20 March 2012

Babifying

We flew back from a sunny Barcelona to a sunny Leuven (with a nip in the air, but still sunny)! Gabriel did great on the flights, and him having his own seat made them so much nicer for us. The house is very clean and the walls didn't cave in, although the diggers seem to be mysteriously redigging holes that they had already dug.

The crazy thing is that we fly back to Barcelona again next Thursday already--we deliberately squeezed another trip in before I could no longer fly, and since it will be a long holiday during Easter week M. had days off. But this time we'll go up the coast and spend much of our time having an actual vacation, just us, no internet, and hopefully plenty of sun and walks on the beach.
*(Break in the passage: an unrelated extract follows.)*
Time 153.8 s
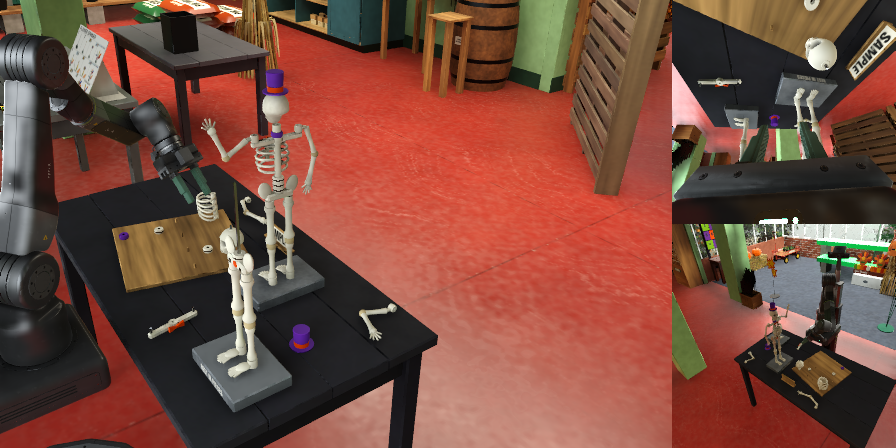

Before that happens, though, we need to make some progress on the babifying of our house, which means a trip to Ikea. I know Ikea is a cliché of frustrated couples compromising over cheap, mass-produced shelving units (and we have certainly lived the cliché), but I still really love going there. I have childhood memories of going to one of the early Ikeas to arrive in the US, and I always loved (still do!) strolling through the cleverly composed floor model apartments, locating items in the giant warehouse, eating in the cafeteria, and so forth. The whole Ikea package.

I'm also trying to decide about the best sleeping arrangement for when the baby comes, which impacts what we buy at Ikea. Ideally, I'd like to sleep in our bedroom and put the baby in a co-sleeper or bassinet next to our bed. But there's barely room for that, and even if we found room, there's no room for a chair to nurse in (I found that the first weeks were better nursing sitting up, until baby got big enough for side-lying), or a place to change his diaper. The normal changing/diapering area (on a dresser) will be in Gabriel's room, as will the full-size crib. Since Gabriel's room adjoins ours, we also risk waking him up during the nighttime wakings.
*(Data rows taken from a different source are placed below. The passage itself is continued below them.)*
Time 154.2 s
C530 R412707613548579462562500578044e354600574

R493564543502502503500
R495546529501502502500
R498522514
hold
The alternative, probably more practical option is to relocate, temporarily, to the guest room/office, which is twice as big as our cozy bedroom. We can stick a chair for nursing in there, and even the crib if we want to, and we could use the desk for nighttime diaper changes. But I'm not entirely happy about that prospect, for several reasons: the bed is smaller (roughly a double compared to our queen, which when you add a little baby--and potentially a toddler--in the middle makes a big difference), the windows face the street (noise issues), our massive wardrobe and thus clothes would have to remain in our room which is where my mom would be staying if we took over the guest room, and, well, it's just not *our* room. I imagine nuzzling our new baby in the family space we've already created, not in the somewhat disjointed all-purpose guest room (a corner of which serves as suitcase/baby gear/Christmas decoration storage, since as I'm sure I've mentioned before, Europeans don't believe in closets, grrr).
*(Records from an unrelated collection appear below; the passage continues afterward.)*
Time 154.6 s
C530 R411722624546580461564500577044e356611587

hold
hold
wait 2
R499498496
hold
All of this leaves me going in circles. If we do need to create a new setup, I want to start doing it in advance so Gabriel gets used to us sleeping elsewhere. This is why I'm feeling pressure to get things settled and decide already! I realize that the difficulty is in large part my inability to imagine just how life is going to be: M's the visionary and I'm always stuck dithering about things until I actually start seeing them unfold in real life and then I feel much better. So I probably just need to take the plunge and start setting up the guest room as a new-baby headquarters, reminding myself that it's only temporary, and then I'll settle right in. Although--again with the althoughs--I'll have to wait until after our last round of visitors (M's entire family!) at the beginning of May, so they can use the current guest room.

Baby is kicking me right now--he's getting very baroque with the kicking and stomach-rippling effects lately--as if to remind me that the main thing he'll need he already has: a spot in my arms and my heart. So I guess we'll be OK, wherever we end up spending our (probably sleepless) nights.